Hmm something about this title containing the word 'research' disturbs me. I associate that word with rigorous scientific methods that leads to fact based knowledge or maybe some new hypothesis, not some LLM hallucinating sources, references, quotes and all the other garbage they spit out when challenged over a point of fact. Horrifying to think peeps might turn towards these tools for factual information.

madeofpalk · 2024-04-11T18:40:59 1712860859

This anthropomorphism really bothers me.

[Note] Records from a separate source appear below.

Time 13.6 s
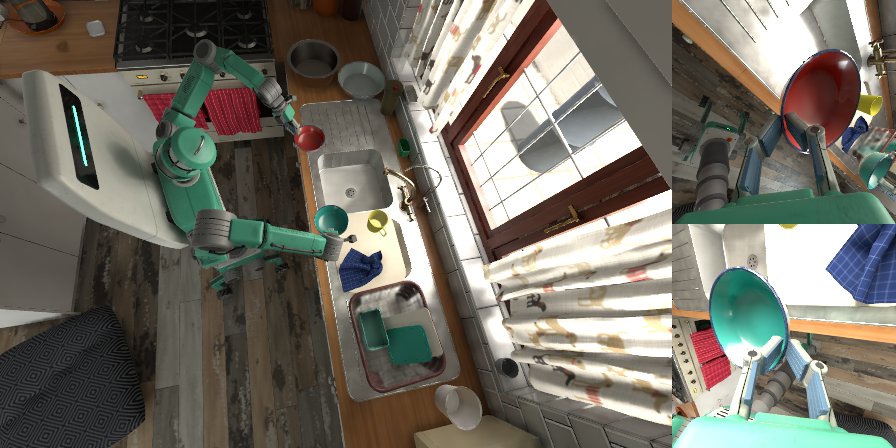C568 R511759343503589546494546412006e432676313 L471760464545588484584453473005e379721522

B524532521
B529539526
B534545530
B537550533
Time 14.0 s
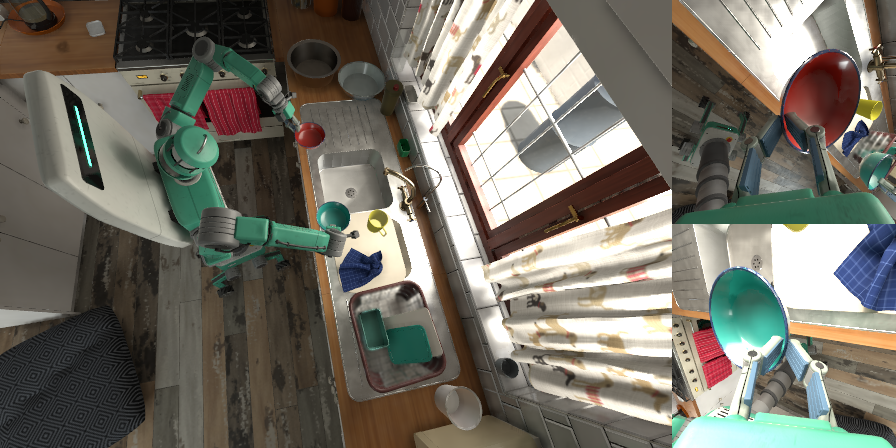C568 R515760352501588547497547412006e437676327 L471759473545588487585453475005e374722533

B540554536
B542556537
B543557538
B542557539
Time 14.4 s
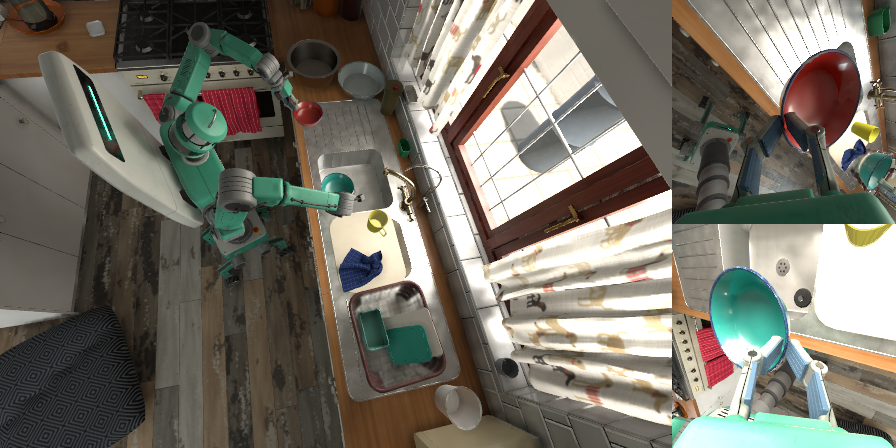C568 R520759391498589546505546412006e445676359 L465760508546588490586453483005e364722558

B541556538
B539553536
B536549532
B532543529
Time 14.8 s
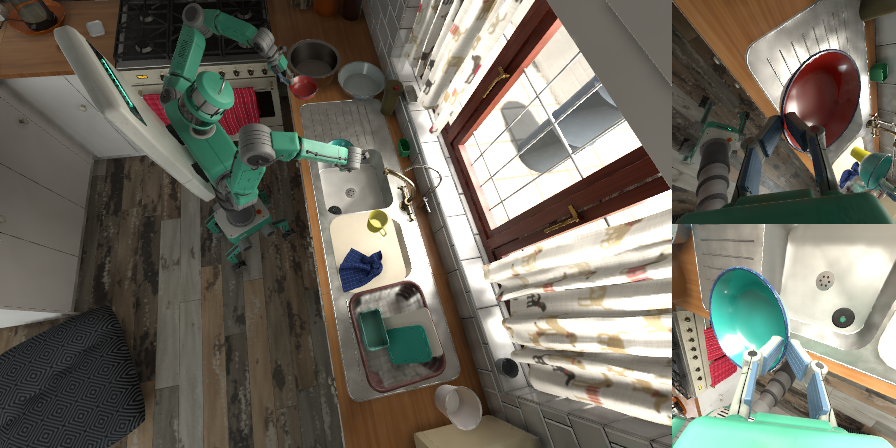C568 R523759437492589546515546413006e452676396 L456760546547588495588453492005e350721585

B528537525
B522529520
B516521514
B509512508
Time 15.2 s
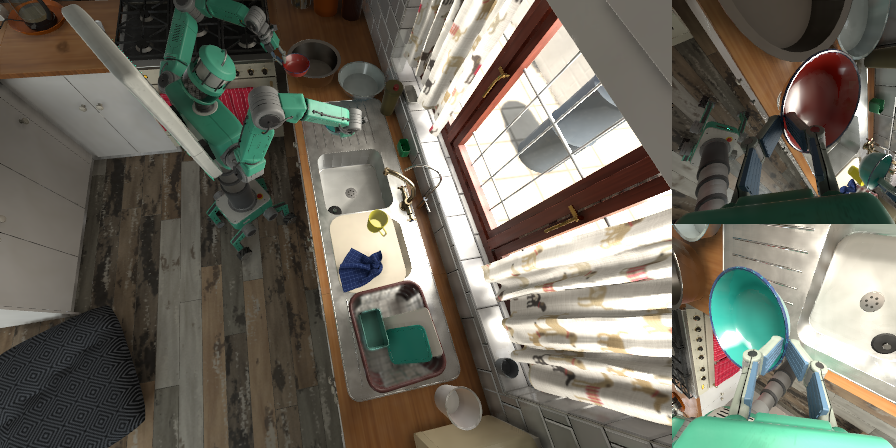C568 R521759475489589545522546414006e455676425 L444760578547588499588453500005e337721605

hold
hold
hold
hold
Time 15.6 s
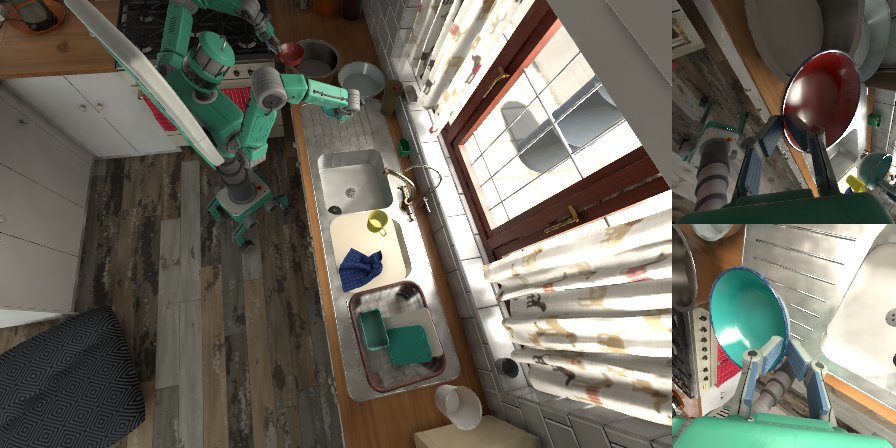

These tools are useful for what they’re good for, but I really dislike the agency people keep trying to give to them.

_akhe · 2024-04-11T21:19:16 1712870356

It should also bother marketers in the AI industry because it confuses people on what the incredible value is.

So many people think LLM means chatbot, even here on HN. So many people think agent means mentally humanoid.

But we have others, like Stable Diffusion's Web UI and Leonardo.AI - these are just tools with interfaces and the text entry for prompting is not presented as though it's a conversation between 2 people.

Someone shared an AI songmaker here recently... And there's a number of promising RAG tools for improving workflows for: Doctors, mechanics, researchers, lawyers.

I agree with you and expect the "AI character" use case to narrow significantly.

Terr_ · 2024-04-11T18:47:33 1712861253

I think there's always been fine line between anthropomorphism as a metaphorical way to indicate complexity versus a pitfall where people (especially outside of a field) start acting like it's a literal statement.

Ex: "the gyroscope is trying to stay upright", or "the computer complains because the update is broken" or "evolution will give the birds longer beaks".

That said, I agree that the problem is dramatically more-severe when it comes to "AI".

devmor · 2024-04-11T18:40:31 1712860831

Yes, I came to the comments to say the same thing. The LLM is not doing research - it is aggregating data associated with terms and reorganizing text based on what previous responses to a similar prompt would look like.

At the most generous level of scrutiny, the only part that could be related to research would be the aggregation of sources - but that is only a precursor to research and likely is too generalized to be as accurate as a specialist preparing data for actual research.

mistermann · 2024-04-11T19:11:41 1712862701

> Hmm something about this title containing the word 'research' disturbs me. I associate that word with rigorous scientific methods...

The presence of the word "scientific" in this statement disturbs me.

echo8899 · 2024-04-12T05:35:08 1712900108

Is there any better word in your mind instead of "research"?